Sunday 4 February 2018

Review: January 2018

Not sure I did much this month but anyway let's go. 2018? Whew. Year-names haven't sounded real since 2012 ended. 

New Year's: Watched Die Hard with Leon and Gráinne and then spent the actual first day of the year lounging about with them. Also was impressed by the Irish show for it with people in laser suits flying around above the Liffey.

Schols: 

The first week of January was the last week pre-Schols so I spent it reading over all my Speciation, Evolution, Biochemistry and Cell Structure notes and cramming Immunometabolism 12 hours a day as was habit at this point. 

Then it was time for the exams. I'm working on a whole post about Schols so I'll have lots more detail about that shortly, but basically the exams went better than I'd expected overall in the stress of the final week of study, in that it turned out I knew sooooooo much information. Unfortunately, my downfall was that this was the first set of Biology essays I'd ever written and so my time management was absolutely disastrous. I wrote about 3 excellent (in my opinion) essays out of 8, and the others were either middling or totally messed up by running out of time. So that'll probably have decked my chances at actually getting the scholarship but it, and the fact that my exam technique visibly improved over the four days (#4 was an issue for other reasons) and my essays got much better, bodes well for my summer exams. And it's nice that I know the material. The annoying thing is that because they're essays I have zero idea of how good they're supposed to be or what they're supposed to be like, so for all I know they could be amazing or trash, but sure we'll see. 

The y-axis on the chart (should be labelled, yes) is in pages. 

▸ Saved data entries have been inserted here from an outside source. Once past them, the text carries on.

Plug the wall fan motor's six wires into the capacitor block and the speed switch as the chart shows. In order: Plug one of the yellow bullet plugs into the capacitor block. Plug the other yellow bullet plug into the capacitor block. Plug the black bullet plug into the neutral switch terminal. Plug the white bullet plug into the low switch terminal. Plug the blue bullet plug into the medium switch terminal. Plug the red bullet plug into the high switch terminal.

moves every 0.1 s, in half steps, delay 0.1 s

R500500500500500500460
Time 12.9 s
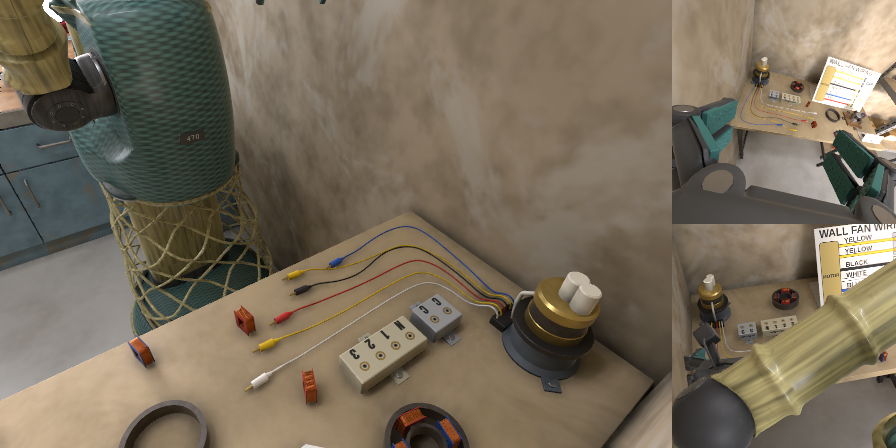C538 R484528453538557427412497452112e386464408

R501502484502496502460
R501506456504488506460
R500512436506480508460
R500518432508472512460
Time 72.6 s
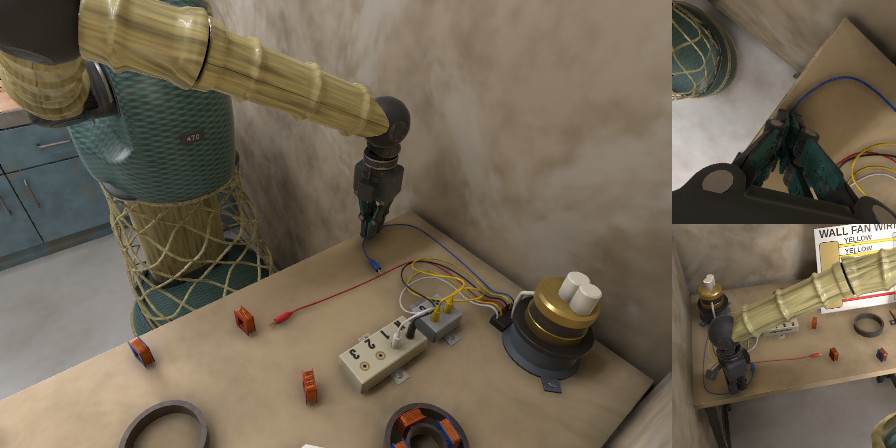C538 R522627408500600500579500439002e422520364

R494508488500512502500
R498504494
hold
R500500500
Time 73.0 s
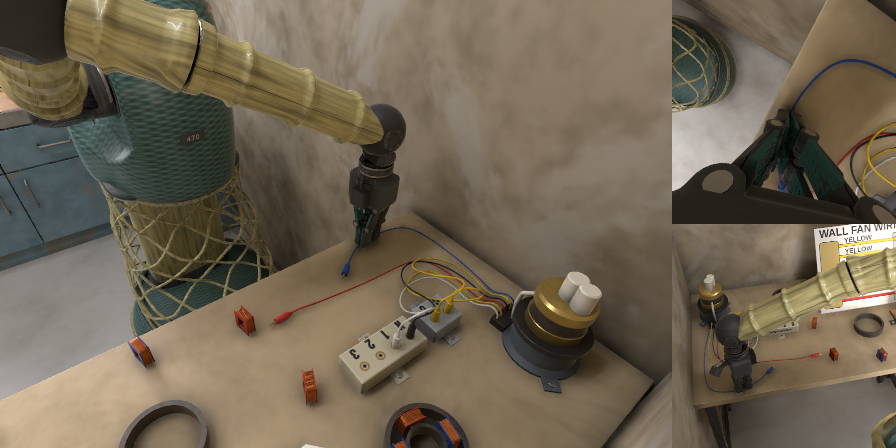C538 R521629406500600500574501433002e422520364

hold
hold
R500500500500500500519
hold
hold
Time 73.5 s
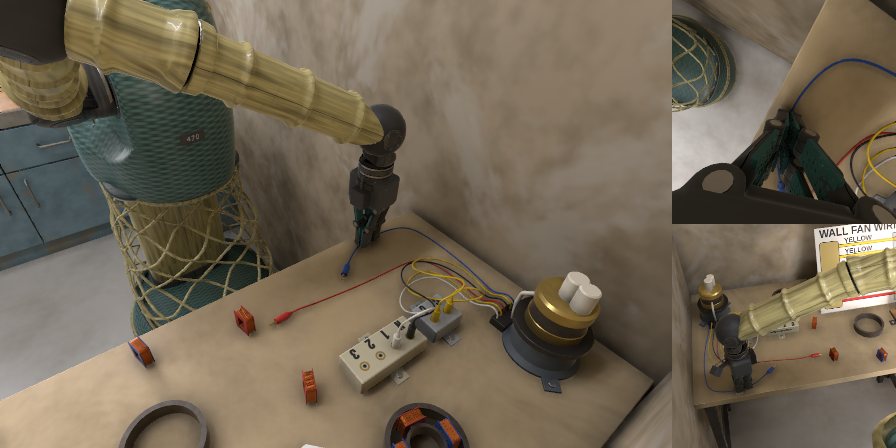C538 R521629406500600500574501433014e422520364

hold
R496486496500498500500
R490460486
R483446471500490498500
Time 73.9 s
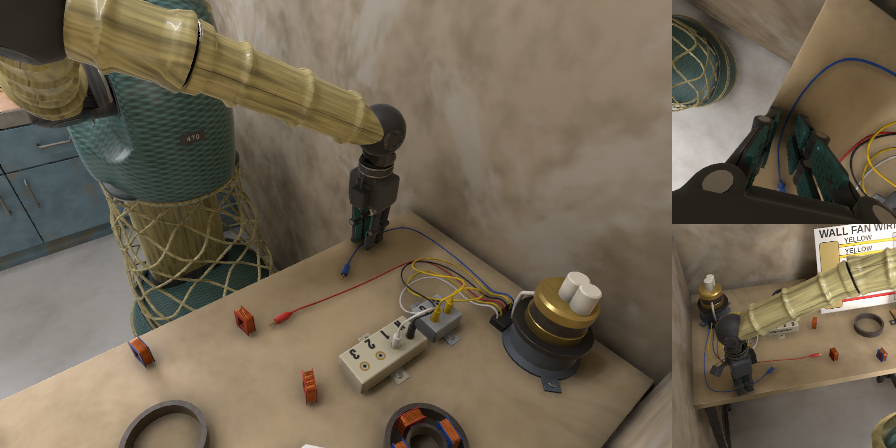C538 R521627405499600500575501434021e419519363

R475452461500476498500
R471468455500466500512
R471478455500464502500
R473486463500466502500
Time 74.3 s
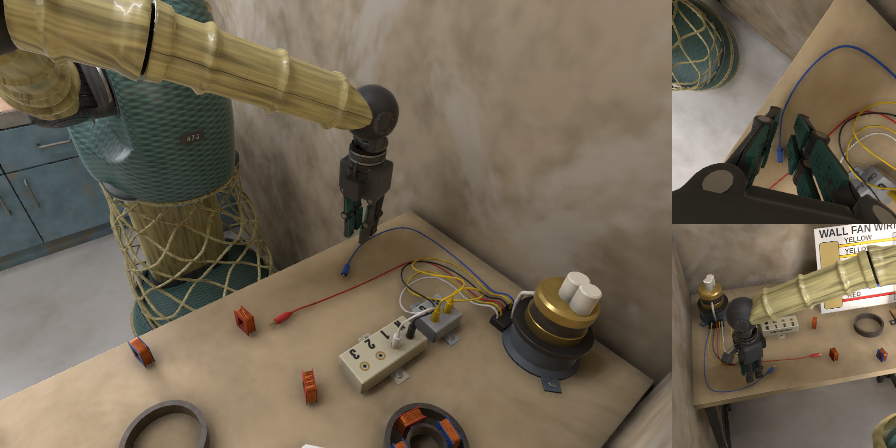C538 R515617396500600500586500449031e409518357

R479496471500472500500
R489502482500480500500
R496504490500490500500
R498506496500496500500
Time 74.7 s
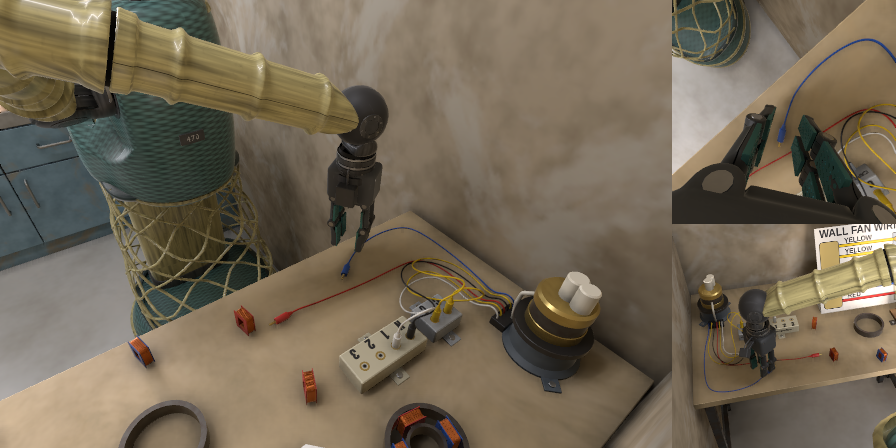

It's so weird that Schols were the second week of January -- when I was thinking about this blog post I didn't originally include them because it feels like they happened forever ago. It's definitely a weird feeling to be finished after studying nonstop for them for six weeks, and to have to be a functional human again. 

College: 

Back to college for Hilary term and into Statistics, Genetics, Microbiology and Behaviour (Ecosystem Biology & Global Change and Infection & Immunity are later in the term). So far I don't like my biology subjects this term as much as I liked Metabolism (Biochemistry) and Evolution, but then I really loved Metabolism once I started studying it properly from the book for Schols. And the modules are pretty interesting. It's definitely a change from last year when I consider a module that's fundamentally interesting but has some boring lectures 'not great', when last year I wasn't interested in pretty much anything we did. Biology is cool yall. 

Also, our Genetics labs have been cool. Maybe they're collecting our samples for government surveillance with that and our Microbiology labs though -- so far we've sampled and been analysing our DNA, fingerprints, tongue and nose. Suspicious.

Lablinn:

Have been doing a lot of conceptual work on Lablinn and figuring out what our core goals are. Have decided on this: 

We aim to facilitate civic engagement with science and help people lead citizen science projects in their communities to expand the reach of science and help improve the world.

So we've got a lot of exciting work now to bring that to fruition, and have started on some means to achieve it. Watch this space. 

Reading:

In January, I read Endless Forms Most Beautiful: The New Science of EvoDevo by Sean Carroll, The Future of Life by Edward Wilson (both for Schols), and The Gene by Siddhartha Mukherjee. I also started Behave by Robert Sapolsky and What Makes Biology Unique by Ernst Mayr. 

BT Young Scientist:

I went to the Young Scientist and saw some cool projects, including a mentee and a friend I met there years ago who's now Individual Runner-Up, which was super cool. There ended up being a lot of controversy over the winner, it was weird seeing the YS actually release a statement over it, really made it seem like a big deal.